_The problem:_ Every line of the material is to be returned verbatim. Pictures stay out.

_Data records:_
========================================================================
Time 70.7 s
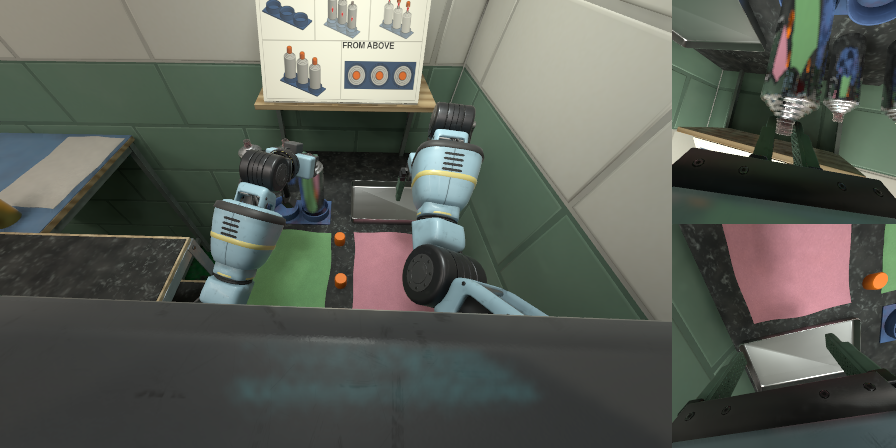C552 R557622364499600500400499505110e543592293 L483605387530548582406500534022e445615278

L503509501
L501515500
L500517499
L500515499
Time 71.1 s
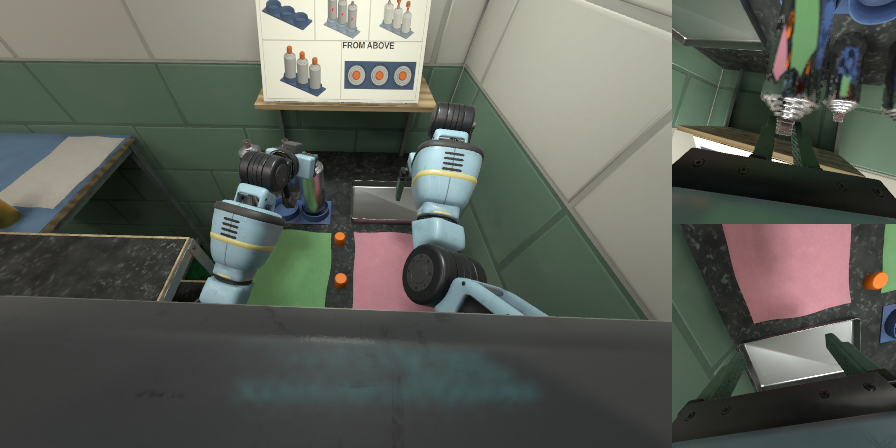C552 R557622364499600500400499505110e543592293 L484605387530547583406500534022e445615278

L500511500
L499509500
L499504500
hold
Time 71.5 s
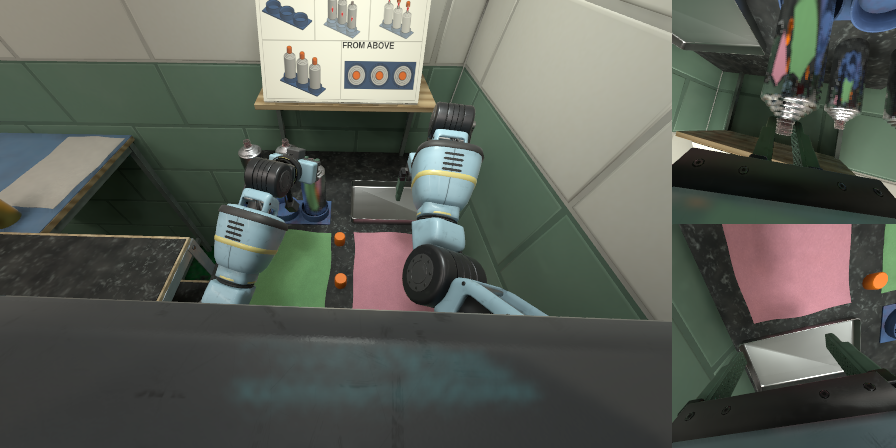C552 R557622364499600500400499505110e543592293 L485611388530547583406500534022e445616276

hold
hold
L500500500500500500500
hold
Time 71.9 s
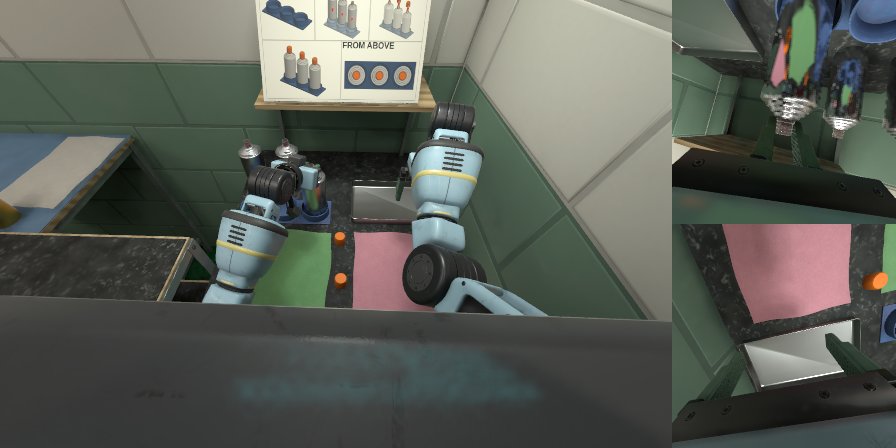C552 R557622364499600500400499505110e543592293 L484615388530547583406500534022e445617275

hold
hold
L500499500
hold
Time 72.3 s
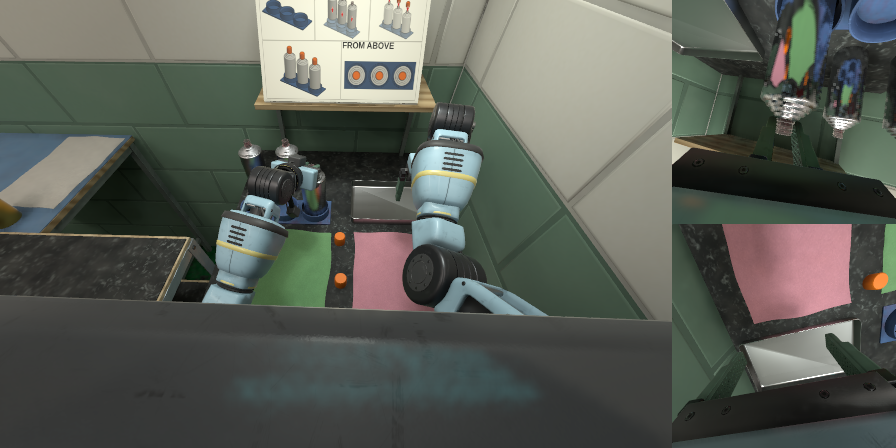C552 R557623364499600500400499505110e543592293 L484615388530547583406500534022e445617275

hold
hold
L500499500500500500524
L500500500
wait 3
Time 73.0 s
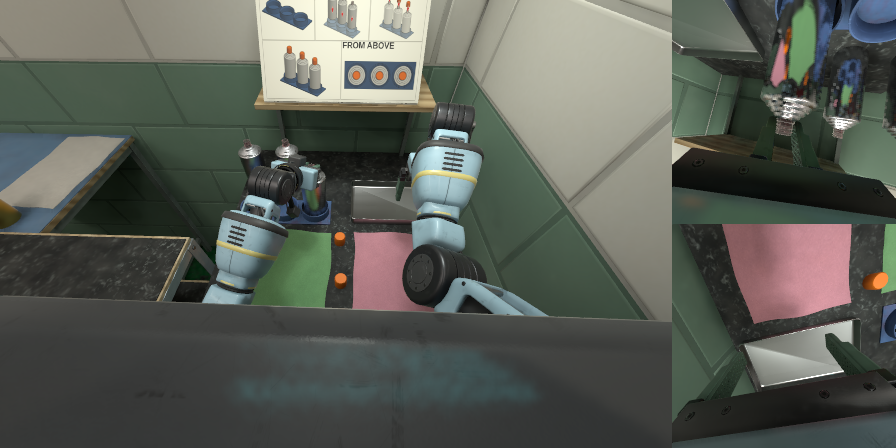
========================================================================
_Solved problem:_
Time 70.7 s
C552 R557622364499600500400499505110e543592293 L483605387530548582406500534022e445615278

L503509501
L501515500
L500517499
L500515499
Time 71.1 s
C552 R557622364499600500400499505110e543592293 L484605387530547583406500534022e445615278

L500511500
L499509500
L499504500
hold
Time 71.5 s
C552 R557622364499600500400499505110e543592293 L485611388530547583406500534022e445616276

hold
hold
L500500500500500500500
hold
Time 71.9 s
C552 R557622364499600500400499505110e543592293 L484615388530547583406500534022e445617275

hold
hold
L500499500
hold
Time 72.3 s
C552 R557623364499600500400499505110e543592293 L484615388530547583406500534022e445617275

hold
hold
L500499500500500500524
L500500500
wait 3
Time 73.0 s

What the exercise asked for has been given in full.